Am Ziel vorbeigeschossen

Auch mit diesem zweiten Dekret wird Trump sein Ziel nicht erreichen: Nämlich jenes, die USA sicherer zu machen. Allein schon eine oberflächliche Analyse aktueller Fallbeispiele in Europa hätte den Strategen im Weißen Haus klarmachen müssen, dass die Gefahr terroristischer Anschläge auf westlichem Boden meistens aus dem Land selbst kommt.
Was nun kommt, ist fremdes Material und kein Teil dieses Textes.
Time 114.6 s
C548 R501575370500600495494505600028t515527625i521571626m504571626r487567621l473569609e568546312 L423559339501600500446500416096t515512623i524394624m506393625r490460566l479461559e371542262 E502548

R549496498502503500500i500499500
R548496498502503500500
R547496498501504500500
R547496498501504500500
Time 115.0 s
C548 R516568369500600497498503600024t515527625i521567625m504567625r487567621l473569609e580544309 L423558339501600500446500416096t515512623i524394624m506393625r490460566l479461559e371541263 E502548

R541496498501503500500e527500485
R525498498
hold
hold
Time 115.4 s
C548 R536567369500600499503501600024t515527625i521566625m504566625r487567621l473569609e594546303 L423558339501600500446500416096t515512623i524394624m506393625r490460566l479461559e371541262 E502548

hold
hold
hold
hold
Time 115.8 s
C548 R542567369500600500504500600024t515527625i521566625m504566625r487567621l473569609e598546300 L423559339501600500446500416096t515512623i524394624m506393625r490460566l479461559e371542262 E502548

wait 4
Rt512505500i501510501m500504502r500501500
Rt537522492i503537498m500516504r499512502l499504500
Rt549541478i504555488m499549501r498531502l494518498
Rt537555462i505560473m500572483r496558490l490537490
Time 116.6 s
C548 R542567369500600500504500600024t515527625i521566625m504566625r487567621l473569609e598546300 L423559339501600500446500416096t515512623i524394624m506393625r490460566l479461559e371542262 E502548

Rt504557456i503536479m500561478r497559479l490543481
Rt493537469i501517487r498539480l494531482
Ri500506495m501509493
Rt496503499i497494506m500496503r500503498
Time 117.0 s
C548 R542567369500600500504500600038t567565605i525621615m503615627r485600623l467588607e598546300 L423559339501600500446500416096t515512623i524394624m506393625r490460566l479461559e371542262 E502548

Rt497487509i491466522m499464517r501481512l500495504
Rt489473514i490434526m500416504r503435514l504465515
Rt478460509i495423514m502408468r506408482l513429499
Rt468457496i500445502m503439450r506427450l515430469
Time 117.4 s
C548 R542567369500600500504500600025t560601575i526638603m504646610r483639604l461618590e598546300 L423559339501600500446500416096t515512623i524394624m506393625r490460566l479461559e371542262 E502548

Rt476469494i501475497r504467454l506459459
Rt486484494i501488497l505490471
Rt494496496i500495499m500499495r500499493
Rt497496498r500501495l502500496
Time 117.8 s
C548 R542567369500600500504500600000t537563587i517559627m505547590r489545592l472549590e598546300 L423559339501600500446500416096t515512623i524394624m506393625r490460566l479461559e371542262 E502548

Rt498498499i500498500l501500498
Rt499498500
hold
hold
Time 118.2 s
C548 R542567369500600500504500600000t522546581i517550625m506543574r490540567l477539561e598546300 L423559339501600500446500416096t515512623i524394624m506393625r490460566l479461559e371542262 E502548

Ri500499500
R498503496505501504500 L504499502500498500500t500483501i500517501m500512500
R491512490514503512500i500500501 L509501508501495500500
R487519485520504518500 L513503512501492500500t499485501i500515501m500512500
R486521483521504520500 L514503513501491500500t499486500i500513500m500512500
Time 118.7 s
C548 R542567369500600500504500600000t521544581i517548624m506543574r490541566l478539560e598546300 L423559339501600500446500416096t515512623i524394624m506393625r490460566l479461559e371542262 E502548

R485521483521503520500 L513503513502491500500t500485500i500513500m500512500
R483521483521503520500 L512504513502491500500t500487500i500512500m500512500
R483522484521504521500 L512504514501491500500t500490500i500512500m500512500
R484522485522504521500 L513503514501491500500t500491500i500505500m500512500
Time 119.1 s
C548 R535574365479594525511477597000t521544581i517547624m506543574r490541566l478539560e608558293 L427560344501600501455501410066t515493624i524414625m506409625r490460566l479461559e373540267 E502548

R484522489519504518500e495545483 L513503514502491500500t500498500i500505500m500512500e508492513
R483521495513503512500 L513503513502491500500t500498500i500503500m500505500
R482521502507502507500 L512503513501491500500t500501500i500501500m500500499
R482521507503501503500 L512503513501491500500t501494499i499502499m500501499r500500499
Viele der Attentäter in Europa mögen zwar einen Migrationshintergrund in erster oder späterer Generation haben, wurden aber – weshalb auch immer– erst in Europa radikalisiert.

Trump und seine Berater würden gut daran tun zu beweisen, dass die USA besser als Europa und alle anderen sind, indem sie eine vernunftbetonte Migrations-, Sozial- und Bildungspolitik auf die Beine stellen. So könnten sie der Welt zeigen, dass allein die USA "great" sind.

Mit der Prolongierung des selektiven Generalverdachts hat Trump aber – wie es der demokratische US-Senator und ehemalige Präsidentschaftsanwärter Bernie Sanders analysiert – vor allem eines getan: den Terroristen ideologische Munition zu liefern und sie so bei der Suche nach Rekruten zu unterstützen. (Gianluca Wallisch, 7.3.2017)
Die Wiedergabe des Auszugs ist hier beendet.